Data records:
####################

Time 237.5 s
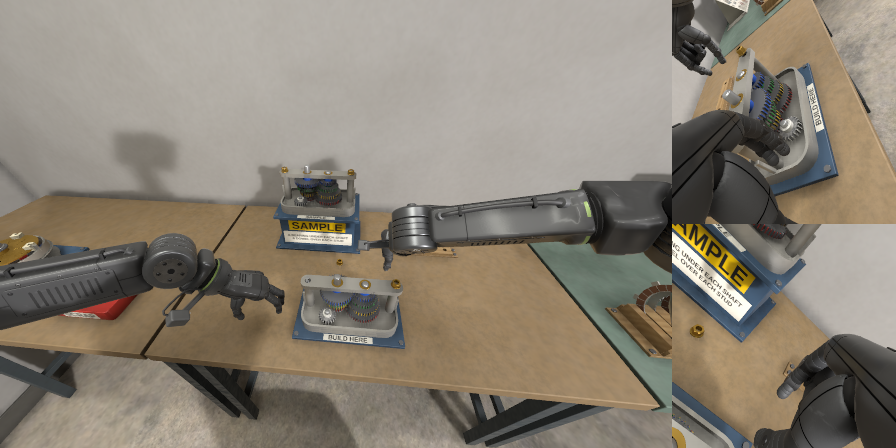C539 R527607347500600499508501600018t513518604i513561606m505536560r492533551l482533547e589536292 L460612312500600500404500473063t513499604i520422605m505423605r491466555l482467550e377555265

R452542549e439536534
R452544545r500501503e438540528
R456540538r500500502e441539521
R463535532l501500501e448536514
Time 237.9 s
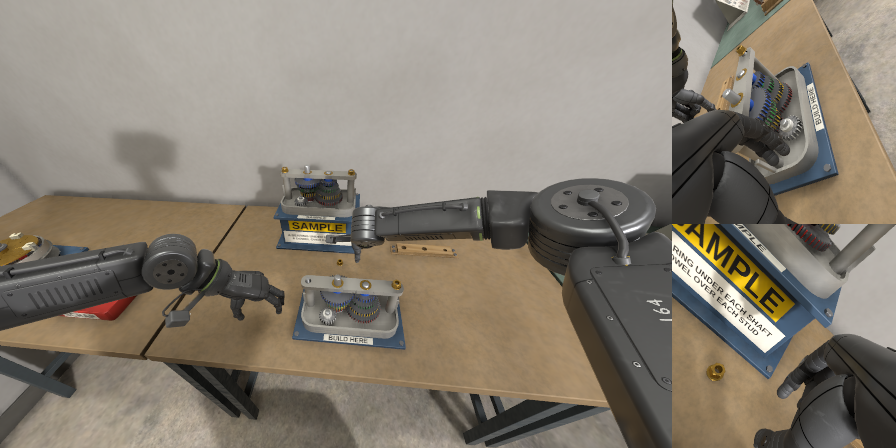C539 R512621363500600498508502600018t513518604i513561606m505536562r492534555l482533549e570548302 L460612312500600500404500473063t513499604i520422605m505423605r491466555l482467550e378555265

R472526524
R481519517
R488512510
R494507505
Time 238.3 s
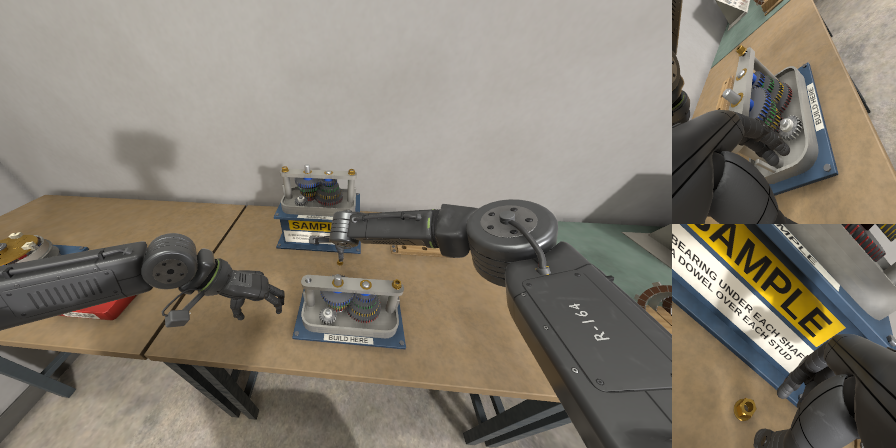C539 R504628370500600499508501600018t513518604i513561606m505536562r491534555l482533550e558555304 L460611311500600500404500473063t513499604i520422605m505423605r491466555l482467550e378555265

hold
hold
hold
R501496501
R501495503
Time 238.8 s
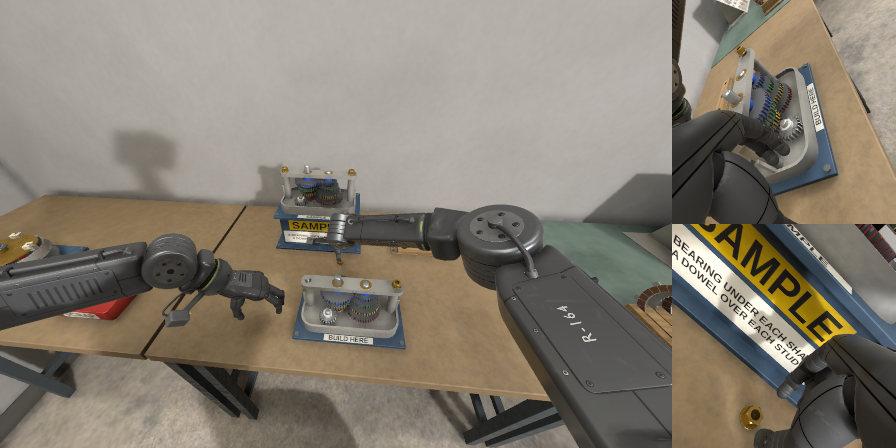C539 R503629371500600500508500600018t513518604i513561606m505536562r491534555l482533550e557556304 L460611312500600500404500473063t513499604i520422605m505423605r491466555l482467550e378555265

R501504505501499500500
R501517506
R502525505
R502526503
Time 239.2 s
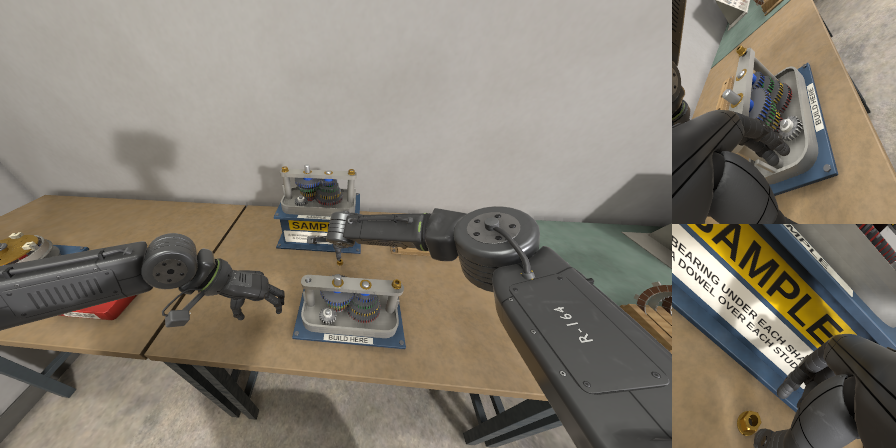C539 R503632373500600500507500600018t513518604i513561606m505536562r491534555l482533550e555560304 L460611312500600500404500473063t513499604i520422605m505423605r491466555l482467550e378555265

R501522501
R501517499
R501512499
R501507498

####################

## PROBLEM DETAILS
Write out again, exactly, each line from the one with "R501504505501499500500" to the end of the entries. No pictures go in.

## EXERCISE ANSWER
R501504505501499500500
R501517506
R502525505
R502526503
Time 239.2 s
C539 R503632373500600500507500600018t513518604i513561606m505536562r491534555l482533550e555560304 L460611312500600500404500473063t513499604i520422605m505423605r491466555l482467550e378555265

R501522501
R501517499
R501512499
R501507498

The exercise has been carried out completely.